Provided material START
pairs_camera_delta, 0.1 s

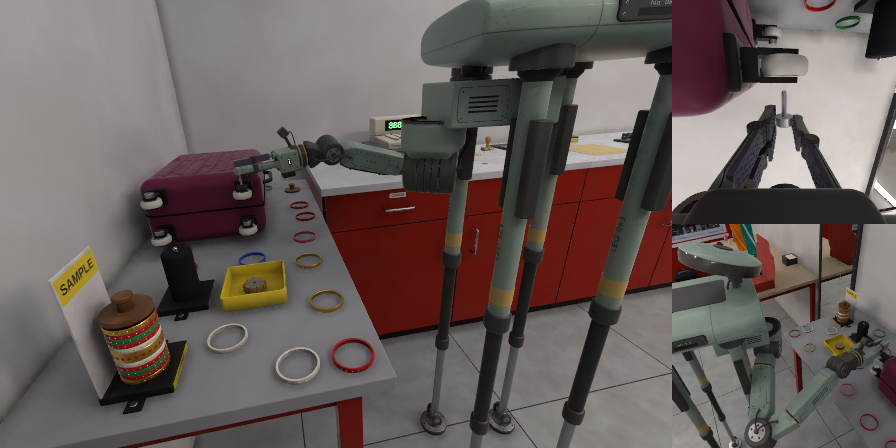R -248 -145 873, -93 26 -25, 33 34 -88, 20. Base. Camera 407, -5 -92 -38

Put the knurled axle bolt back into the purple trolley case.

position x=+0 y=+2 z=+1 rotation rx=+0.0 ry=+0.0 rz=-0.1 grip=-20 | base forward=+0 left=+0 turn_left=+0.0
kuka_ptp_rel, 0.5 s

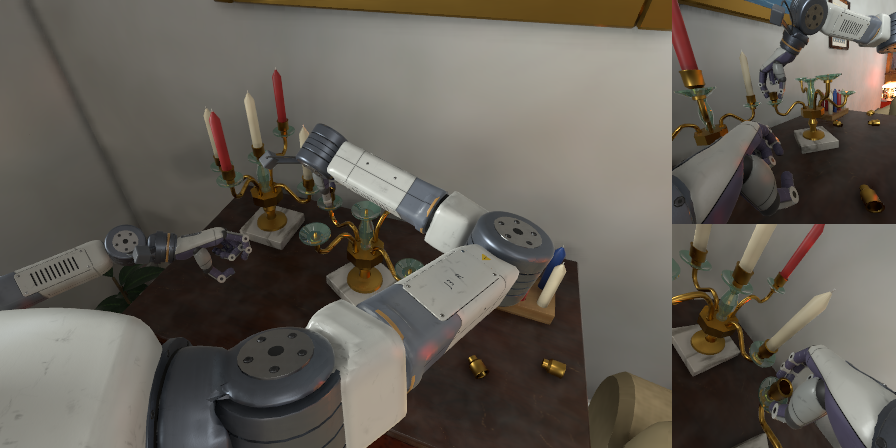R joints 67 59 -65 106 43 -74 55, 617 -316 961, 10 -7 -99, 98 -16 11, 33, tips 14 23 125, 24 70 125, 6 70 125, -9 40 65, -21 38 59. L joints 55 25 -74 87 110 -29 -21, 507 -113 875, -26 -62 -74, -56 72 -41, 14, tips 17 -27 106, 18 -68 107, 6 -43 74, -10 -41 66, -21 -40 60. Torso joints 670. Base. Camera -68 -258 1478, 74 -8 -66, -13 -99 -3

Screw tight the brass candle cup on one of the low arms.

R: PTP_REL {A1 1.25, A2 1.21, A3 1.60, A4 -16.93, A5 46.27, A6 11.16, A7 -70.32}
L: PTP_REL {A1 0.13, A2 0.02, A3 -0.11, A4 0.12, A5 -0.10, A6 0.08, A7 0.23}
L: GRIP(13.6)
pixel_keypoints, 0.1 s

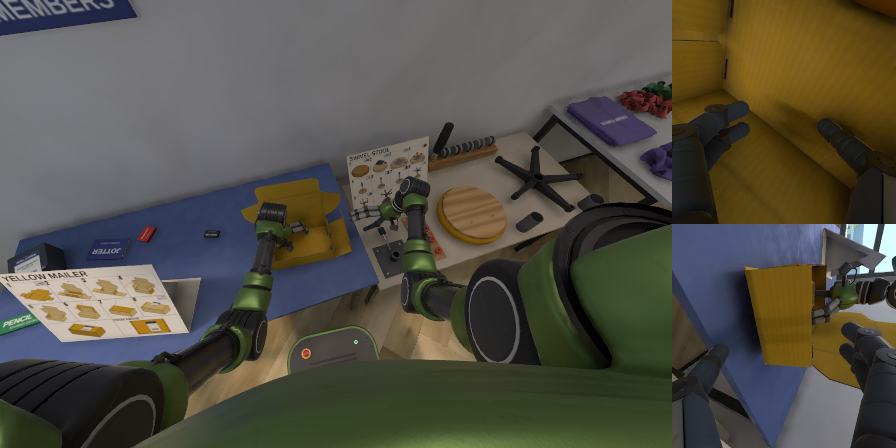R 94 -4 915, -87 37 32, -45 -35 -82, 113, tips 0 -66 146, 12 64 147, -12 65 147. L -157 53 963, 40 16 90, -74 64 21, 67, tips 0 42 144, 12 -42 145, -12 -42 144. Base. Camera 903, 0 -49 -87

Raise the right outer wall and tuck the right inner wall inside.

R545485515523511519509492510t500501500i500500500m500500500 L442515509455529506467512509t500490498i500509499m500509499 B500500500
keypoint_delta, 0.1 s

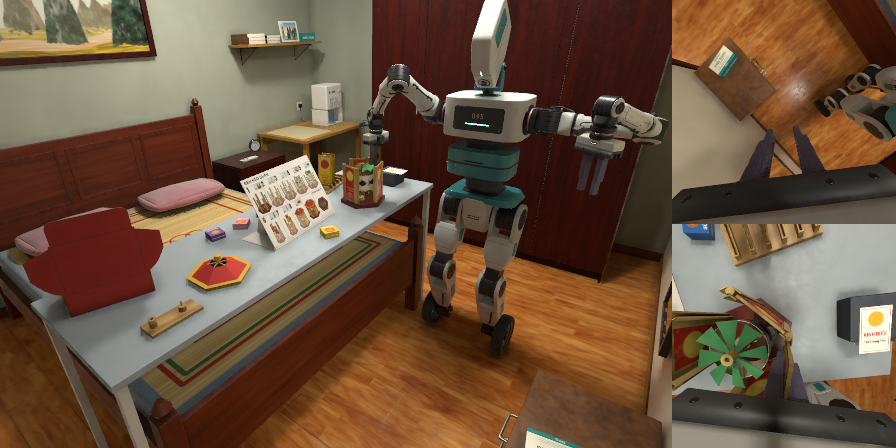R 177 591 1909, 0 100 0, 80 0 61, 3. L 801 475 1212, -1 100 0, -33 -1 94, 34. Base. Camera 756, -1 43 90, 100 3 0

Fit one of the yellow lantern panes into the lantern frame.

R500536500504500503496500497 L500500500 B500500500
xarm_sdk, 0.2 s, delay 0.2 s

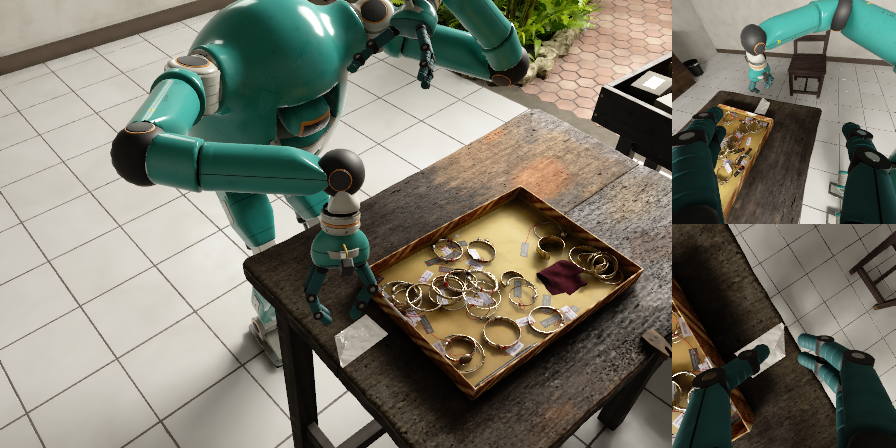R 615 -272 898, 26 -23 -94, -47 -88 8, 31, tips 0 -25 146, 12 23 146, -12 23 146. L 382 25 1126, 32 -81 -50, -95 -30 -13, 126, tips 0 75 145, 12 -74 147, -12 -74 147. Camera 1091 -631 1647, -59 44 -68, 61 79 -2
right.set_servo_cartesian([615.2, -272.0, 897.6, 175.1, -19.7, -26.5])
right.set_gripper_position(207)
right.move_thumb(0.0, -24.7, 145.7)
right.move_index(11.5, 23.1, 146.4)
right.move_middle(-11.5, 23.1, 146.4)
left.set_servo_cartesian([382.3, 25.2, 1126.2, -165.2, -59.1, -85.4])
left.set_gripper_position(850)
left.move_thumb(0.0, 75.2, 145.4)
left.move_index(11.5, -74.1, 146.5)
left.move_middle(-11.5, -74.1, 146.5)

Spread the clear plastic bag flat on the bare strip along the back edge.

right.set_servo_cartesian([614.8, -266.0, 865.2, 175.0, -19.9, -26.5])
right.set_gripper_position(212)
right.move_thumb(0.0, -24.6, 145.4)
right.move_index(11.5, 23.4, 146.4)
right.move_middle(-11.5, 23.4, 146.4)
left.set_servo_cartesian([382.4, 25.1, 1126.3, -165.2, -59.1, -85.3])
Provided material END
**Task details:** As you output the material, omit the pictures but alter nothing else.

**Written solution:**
pairs_camera_delta, 0.1 s

R -248 -145 873, -93 26 -25, 33 34 -88, 20. Base. Camera 407, -5 -92 -38

Put the knurled axle bolt back into the purple trolley case.

position x=+0 y=+2 z=+1 rotation rx=+0.0 ry=+0.0 rz=-0.1 grip=-20 | base forward=+0 left=+0 turn_left=+0.0
kuka_ptp_rel, 0.5 s

R joints 67 59 -65 106 43 -74 55, 617 -316 961, 10 -7 -99, 98 -16 11, 33, tips 14 23 125, 24 70 125, 6 70 125, -9 40 65, -21 38 59. L joints 55 25 -74 87 110 -29 -21, 507 -113 875, -26 -62 -74, -56 72 -41, 14, tips 17 -27 106, 18 -68 107, 6 -43 74, -10 -41 66, -21 -40 60. Torso joints 670. Base. Camera -68 -258 1478, 74 -8 -66, -13 -99 -3

Screw tight the brass candle cup on one of the low arms.

R: PTP_REL {A1 1.25, A2 1.21, A3 1.60, A4 -16.93, A5 46.27, A6 11.16, A7 -70.32}
L: PTP_REL {A1 0.13, A2 0.02, A3 -0.11, A4 0.12, A5 -0.10, A6 0.08, A7 0.23}
L: GRIP(13.6)
pixel_keypoints, 0.1 s

R 94 -4 915, -87 37 32, -45 -35 -82, 113, tips 0 -66 146, 12 64 147, -12 65 147. L -157 53 963, 40 16 90, -74 64 21, 67, tips 0 42 144, 12 -42 145, -12 -42 144. Base. Camera 903, 0 -49 -87

Raise the right outer wall and tuck the right inner wall inside.

R545485515523511519509492510t500501500i500500500m500500500 L442515509455529506467512509t500490498i500509499m500509499 B500500500
keypoint_delta, 0.1 s

R 177 591 1909, 0 100 0, 80 0 61, 3. L 801 475 1212, -1 100 0, -33 -1 94, 34. Base. Camera 756, -1 43 90, 100 3 0

Fit one of the yellow lantern panes into the lantern frame.

R500536500504500503496500497 L500500500 B500500500
xarm_sdk, 0.2 s, delay 0.2 s

R 615 -272 898, 26 -23 -94, -47 -88 8, 31, tips 0 -25 146, 12 23 146, -12 23 146. L 382 25 1126, 32 -81 -50, -95 -30 -13, 126, tips 0 75 145, 12 -74 147, -12 -74 147. Camera 1091 -631 1647, -59 44 -68, 61 79 -2
right.set_servo_cartesian([615.2, -272.0, 897.6, 175.1, -19.7, -26.5])
right.set_gripper_position(207)
right.move_thumb(0.0, -24.7, 145.7)
right.move_index(11.5, 23.1, 146.4)
right.move_middle(-11.5, 23.1, 146.4)
left.set_servo_cartesian([382.3, 25.2, 1126.2, -165.2, -59.1, -85.4])
left.set_gripper_position(850)
left.move_thumb(0.0, 75.2, 145.4)
left.move_index(11.5, -74.1, 146.5)
left.move_middle(-11.5, -74.1, 146.5)

Spread the clear plastic bag flat on the bare strip along the back edge.

right.set_servo_cartesian([614.8, -266.0, 865.2, 175.0, -19.9, -26.5])
right.set_gripper_position(212)
right.move_thumb(0.0, -24.6, 145.4)
right.move_index(11.5, 23.4, 146.4)
right.move_middle(-11.5, 23.4, 146.4)
left.set_servo_cartesian([382.4, 25.1, 1126.3, -165.2, -59.1, -85.3])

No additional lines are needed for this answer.